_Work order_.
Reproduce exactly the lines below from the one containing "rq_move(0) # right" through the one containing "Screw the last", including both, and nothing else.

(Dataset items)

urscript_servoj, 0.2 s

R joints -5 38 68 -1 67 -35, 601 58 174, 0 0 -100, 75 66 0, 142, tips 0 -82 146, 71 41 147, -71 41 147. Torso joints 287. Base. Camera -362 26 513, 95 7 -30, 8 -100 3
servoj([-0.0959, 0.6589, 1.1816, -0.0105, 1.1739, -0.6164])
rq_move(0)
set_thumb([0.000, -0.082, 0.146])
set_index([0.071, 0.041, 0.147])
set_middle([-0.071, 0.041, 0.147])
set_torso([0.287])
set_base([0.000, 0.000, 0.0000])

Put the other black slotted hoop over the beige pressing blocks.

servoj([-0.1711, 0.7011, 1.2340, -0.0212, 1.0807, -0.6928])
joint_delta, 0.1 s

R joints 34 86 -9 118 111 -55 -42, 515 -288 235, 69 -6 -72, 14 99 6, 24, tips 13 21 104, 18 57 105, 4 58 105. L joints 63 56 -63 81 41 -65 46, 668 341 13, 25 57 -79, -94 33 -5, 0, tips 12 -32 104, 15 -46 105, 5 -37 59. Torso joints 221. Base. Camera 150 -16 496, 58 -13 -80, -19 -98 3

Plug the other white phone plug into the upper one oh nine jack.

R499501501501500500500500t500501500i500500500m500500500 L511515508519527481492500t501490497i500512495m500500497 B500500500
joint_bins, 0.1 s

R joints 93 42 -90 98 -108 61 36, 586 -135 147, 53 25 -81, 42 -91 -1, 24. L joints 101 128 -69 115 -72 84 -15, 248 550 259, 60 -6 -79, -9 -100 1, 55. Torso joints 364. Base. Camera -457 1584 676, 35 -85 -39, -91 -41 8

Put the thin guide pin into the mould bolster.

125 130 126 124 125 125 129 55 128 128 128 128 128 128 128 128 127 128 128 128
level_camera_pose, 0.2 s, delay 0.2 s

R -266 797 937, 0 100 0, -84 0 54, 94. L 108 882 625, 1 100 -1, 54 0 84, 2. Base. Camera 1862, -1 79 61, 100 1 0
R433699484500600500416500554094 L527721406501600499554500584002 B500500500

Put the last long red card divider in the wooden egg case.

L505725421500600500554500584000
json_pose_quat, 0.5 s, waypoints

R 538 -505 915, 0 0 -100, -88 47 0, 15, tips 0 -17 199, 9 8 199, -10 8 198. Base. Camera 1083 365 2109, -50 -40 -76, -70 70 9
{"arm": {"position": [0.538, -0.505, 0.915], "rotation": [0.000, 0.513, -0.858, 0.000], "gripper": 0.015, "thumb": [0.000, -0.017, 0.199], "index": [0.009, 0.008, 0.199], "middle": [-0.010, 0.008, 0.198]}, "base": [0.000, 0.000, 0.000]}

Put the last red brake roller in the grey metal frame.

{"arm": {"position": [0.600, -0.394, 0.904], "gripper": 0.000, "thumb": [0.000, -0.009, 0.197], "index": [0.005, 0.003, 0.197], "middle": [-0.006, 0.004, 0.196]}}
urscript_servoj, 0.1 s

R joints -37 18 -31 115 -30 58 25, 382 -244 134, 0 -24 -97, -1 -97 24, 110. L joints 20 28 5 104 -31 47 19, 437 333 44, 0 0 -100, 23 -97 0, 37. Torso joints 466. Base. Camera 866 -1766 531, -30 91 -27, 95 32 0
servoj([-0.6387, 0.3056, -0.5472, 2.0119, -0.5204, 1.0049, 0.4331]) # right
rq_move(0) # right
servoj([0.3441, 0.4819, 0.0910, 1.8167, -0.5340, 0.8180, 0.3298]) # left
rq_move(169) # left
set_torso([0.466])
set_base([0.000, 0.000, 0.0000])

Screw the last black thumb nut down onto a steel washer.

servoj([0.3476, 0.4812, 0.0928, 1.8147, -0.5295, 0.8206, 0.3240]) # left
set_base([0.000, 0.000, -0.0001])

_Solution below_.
rq_move(0) # right
servoj([0.3441, 0.4819, 0.0910, 1.8167, -0.5340, 0.8180, 0.3298]) # left
rq_move(169) # left
set_torso([0.466])
set_base([0.000, 0.000, 0.0000])

Screw the last black thumb nut down onto a steel washer.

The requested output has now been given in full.